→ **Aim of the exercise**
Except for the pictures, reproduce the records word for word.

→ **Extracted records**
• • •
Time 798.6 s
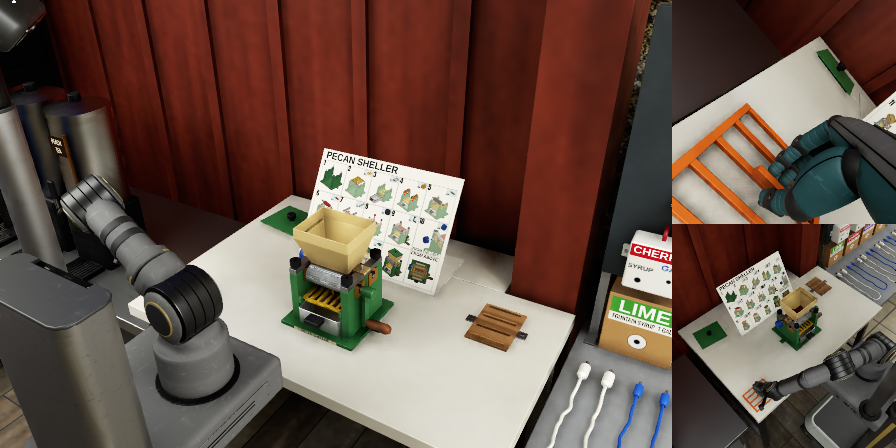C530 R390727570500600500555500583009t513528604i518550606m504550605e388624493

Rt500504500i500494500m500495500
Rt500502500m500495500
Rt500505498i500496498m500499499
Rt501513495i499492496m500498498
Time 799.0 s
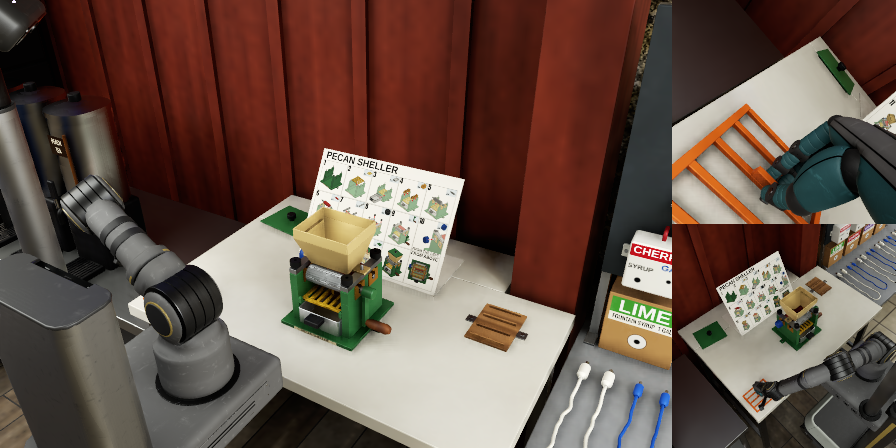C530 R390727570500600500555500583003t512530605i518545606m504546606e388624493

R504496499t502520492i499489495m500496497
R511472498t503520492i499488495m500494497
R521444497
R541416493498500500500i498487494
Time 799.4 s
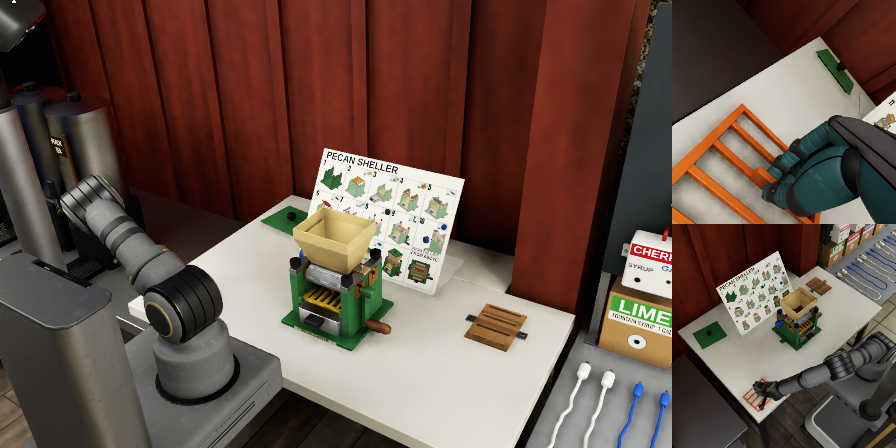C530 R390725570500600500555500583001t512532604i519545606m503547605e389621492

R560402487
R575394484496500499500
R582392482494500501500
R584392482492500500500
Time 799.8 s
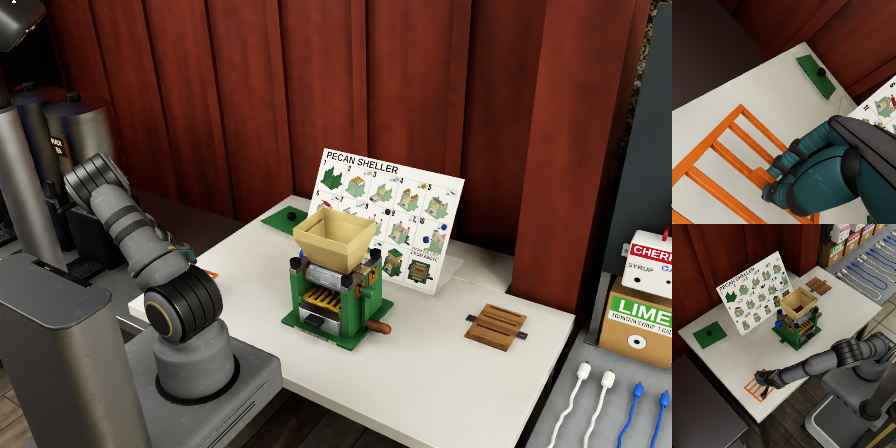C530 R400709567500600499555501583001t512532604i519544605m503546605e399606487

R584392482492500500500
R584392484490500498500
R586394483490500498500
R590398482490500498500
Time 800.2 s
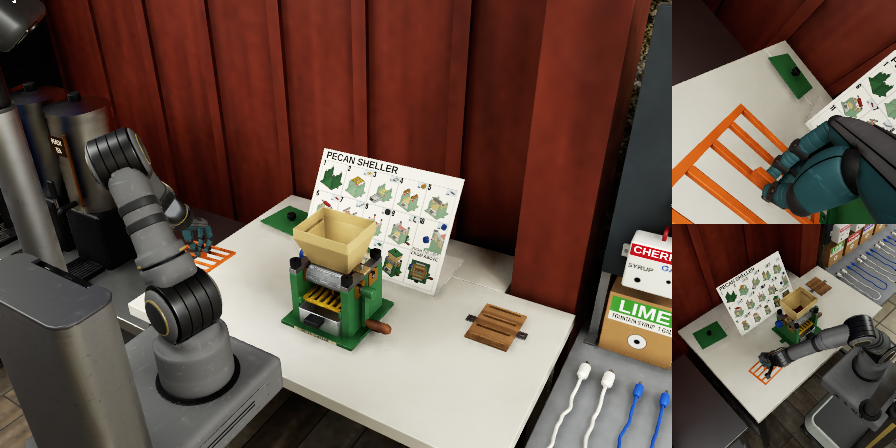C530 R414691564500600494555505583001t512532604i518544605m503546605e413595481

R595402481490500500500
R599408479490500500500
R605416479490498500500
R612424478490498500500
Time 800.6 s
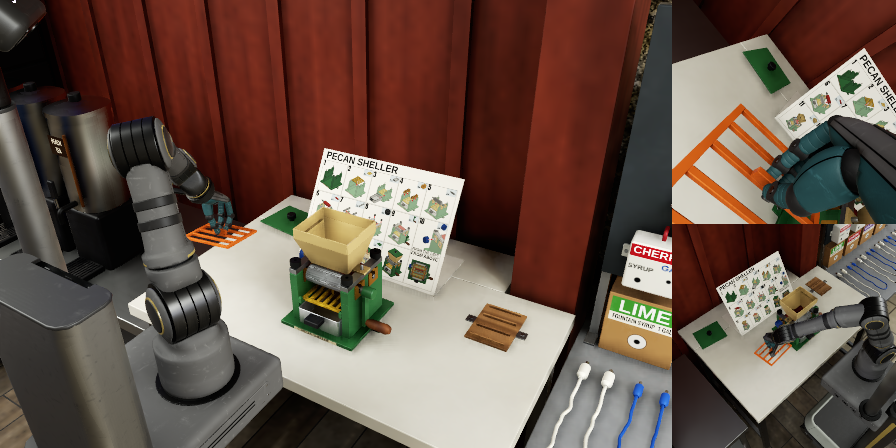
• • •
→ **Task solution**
Time 798.6 s
C530 R390727570500600500555500583009t513528604i518550606m504550605e388624493

Rt500504500i500494500m500495500
Rt500502500m500495500
Rt500505498i500496498m500499499
Rt501513495i499492496m500498498
Time 799.0 s
C530 R390727570500600500555500583003t512530605i518545606m504546606e388624493

R504496499t502520492i499489495m500496497
R511472498t503520492i499488495m500494497
R521444497
R541416493498500500500i498487494
Time 799.4 s
C530 R390725570500600500555500583001t512532604i519545606m503547605e389621492

R560402487
R575394484496500499500
R582392482494500501500
R584392482492500500500
Time 799.8 s
C530 R400709567500600499555501583001t512532604i519544605m503546605e399606487

R584392482492500500500
R584392484490500498500
R586394483490500498500
R590398482490500498500
Time 800.2 s
C530 R414691564500600494555505583001t512532604i518544605m503546605e413595481

R595402481490500500500
R599408479490500500500
R605416479490498500500
R612424478490498500500
Time 800.6 s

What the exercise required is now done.